マンションなど集合住宅の管理組合(かんりくみあい)とは、マンションなど集合住宅を管理するために該当建物各室の所有者によって構成される団体。建物の区分所有等に関する法律(以下、区分所有法)に基づく。
本記事では建物の管理についての記述が中心である。住民の組織する自治会についてはマンションの管理組合と自治会を参照せよ。
マンションや団地の購入者や相続者は、区分所有法に基づき区分所有者となる。購入した区分所有部の内側は専有部分として自由に使用する権利を得ると同時に、廊下やエレベーター、配管などの共用部分(専有部分以外の全て)を全区分所有者と共同で維持・管理する義務が生じる。居住せずに所有する専有部分を賃貸とした場合でも、共用部分の維持・管理をする義務に変わりはない。
新築分譲の場合、各物件を購入した区分所有者に引渡しが終了すると、区分所有法に基づき管理組合の最高意思決定機関である総会[注 1]を招集することができ、管理組合が設立されることもある。同時に管理組合の法律ともいえる管理規約が承認されることもある。区分所有者は組合設立とともに必然的に組合員となることとされておりその運営に携わることになる。

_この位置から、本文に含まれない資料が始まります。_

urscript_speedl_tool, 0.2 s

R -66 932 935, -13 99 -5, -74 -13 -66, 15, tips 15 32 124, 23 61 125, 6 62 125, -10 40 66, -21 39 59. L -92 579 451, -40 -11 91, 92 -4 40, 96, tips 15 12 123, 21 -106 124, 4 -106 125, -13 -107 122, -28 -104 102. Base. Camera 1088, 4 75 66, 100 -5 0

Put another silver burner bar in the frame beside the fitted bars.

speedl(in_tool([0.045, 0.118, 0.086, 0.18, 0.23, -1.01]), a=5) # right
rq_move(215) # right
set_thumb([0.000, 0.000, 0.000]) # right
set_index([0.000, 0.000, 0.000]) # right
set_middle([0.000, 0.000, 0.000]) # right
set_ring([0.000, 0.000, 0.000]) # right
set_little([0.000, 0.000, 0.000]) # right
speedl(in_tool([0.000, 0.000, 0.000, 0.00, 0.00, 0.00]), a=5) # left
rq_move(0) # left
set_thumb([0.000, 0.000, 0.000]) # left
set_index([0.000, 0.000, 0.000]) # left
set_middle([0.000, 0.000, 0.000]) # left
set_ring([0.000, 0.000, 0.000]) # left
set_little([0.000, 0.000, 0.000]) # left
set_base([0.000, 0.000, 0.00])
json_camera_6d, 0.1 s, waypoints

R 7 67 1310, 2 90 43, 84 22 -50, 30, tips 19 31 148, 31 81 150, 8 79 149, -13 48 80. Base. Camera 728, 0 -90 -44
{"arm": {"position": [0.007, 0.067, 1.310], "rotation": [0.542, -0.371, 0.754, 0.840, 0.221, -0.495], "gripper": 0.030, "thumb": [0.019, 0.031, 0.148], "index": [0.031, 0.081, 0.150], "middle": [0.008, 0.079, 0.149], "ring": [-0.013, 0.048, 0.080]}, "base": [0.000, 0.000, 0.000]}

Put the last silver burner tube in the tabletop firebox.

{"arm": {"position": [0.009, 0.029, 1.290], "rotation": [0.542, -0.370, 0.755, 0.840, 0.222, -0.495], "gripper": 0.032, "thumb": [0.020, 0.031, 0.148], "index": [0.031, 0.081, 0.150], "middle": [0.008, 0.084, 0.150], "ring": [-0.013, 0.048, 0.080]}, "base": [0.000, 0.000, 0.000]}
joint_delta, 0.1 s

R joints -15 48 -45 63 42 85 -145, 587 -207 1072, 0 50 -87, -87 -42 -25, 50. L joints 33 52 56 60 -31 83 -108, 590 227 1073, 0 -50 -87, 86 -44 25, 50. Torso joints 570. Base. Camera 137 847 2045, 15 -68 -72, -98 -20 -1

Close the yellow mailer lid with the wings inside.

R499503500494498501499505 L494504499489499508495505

管理規約に基づき、総会にて選出する理事長・会計の2役員(区分所有法には会計の役員の規定は無く、任意規定である、無くても構わない)と、マンションの規模に応じた人数の理事によって構成される理事会(区分所有法には理事会の規定は無く、任意規定である、無くても構わない)、理事会を監査する監事が(監事も区分所有法には規定が無く、任意である、設置しなくても構わない)管理組合の運営を行う。
総会での議決権は、株主総会と同じように所有比率に応じた議決権があり、「区分所有者の数」かつ「議決権の数」の双方が条件を満たすことで、いわゆる議会制民主主義(ただし、一人一票、一区画一票などの明確な基準はなく、規約で変更できる)の手続きによって可決することができる。総会には、年1度開催される「通常総会(定期総会)」と、臨時的に開催される「臨時総会」がある。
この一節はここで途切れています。